It’s that time of year again. A decade on from the 9/11 tragedy, our screens fill with grief porn, social networks swirl with bickering and racism, and any serious questions about the event, the iffy science in the official report or that day’s devastating legacy are largely ignored in favour of mawkish sentimentalism and gratuitous death footage.

There have been other changes over these last ten years too. North America’s brand of popular fundamentalist Christianity has gradually changed into something even more aggressive and politically motivated than its pre-9/11 persona. Like a drunk in a pub who’s had his pint spilt, the heady hormonal rush of patriotism and perceived threat has caused certain denominations of Christianity to raise their heads high, puff their chests out and throw aimless punches into the air.

Of course, there are many moderate and entirely rational Christians who put spirituality before macho posturing. However, a major sector of an already patriarchal religion has now morphed into an exaggerated caricature of masculine traits and overt misogyny. The my-god-is-bigger-than-your-god ideology is spreading. Here’s part of a wonderful, if slightly disturbing, article from the Guardian:

“…The macho Jesus movement has been bolstered by books like No More Mr Christian Nice Guy and The Church Impotent – the Feminisation of Christianity. But it’s artist Stephen Sawyer, whose paintings of the Son of God as a tattooed biker and boxer have captured the imagination of Christian men searching for a more manly role model.
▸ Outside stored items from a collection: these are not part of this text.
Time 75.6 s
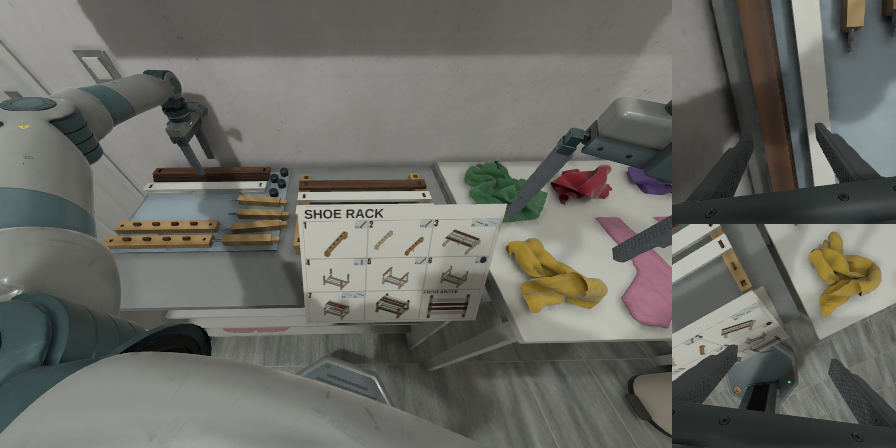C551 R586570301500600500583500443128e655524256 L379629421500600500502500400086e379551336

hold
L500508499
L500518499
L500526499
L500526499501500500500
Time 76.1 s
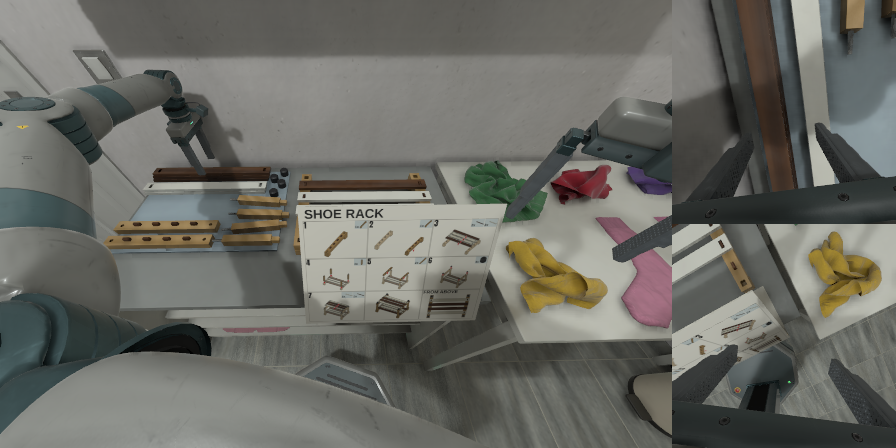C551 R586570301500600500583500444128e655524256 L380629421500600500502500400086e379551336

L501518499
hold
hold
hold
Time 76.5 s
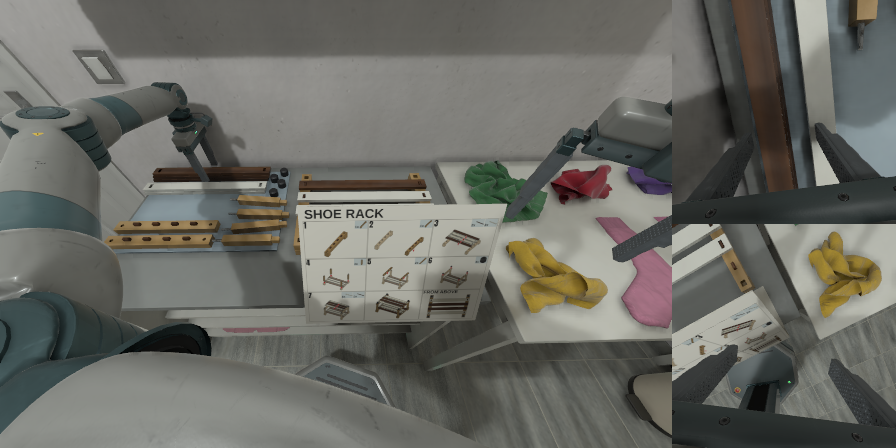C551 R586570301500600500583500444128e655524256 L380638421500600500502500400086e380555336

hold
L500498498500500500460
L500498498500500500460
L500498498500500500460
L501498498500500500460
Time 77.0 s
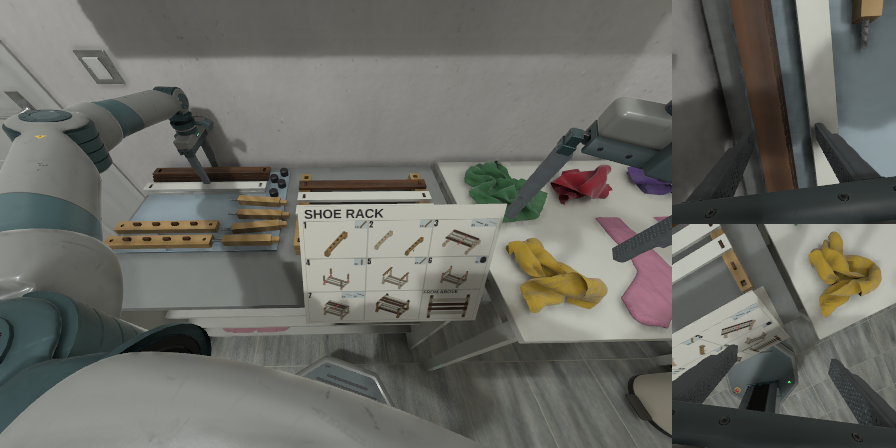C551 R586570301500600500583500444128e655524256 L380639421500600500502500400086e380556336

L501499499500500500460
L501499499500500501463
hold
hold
As Kentucky-based Sawyer, 58, points out: “I scarcely think Jesus could have overturned the tables of the money-lenders and driven them from the temple if he was a wimp. The model I use for my paintings is a surfer guy who’s built like a brick shithouse.”

But while you might expect this thinking to flourish in the American South, it’s probably more surprising that it’s gaining ground in the UK.

According to recent polls, the ratio of women to men worshippers in this country is 65% to 35% – and too much girliness is getting the blame for the gender imbalance.

Hence the rising number of conferences and sermons aimed at men that present a more muscular version of Jesus, along with the continuing success of Christian lad’s mag Sorted…”

Full article here.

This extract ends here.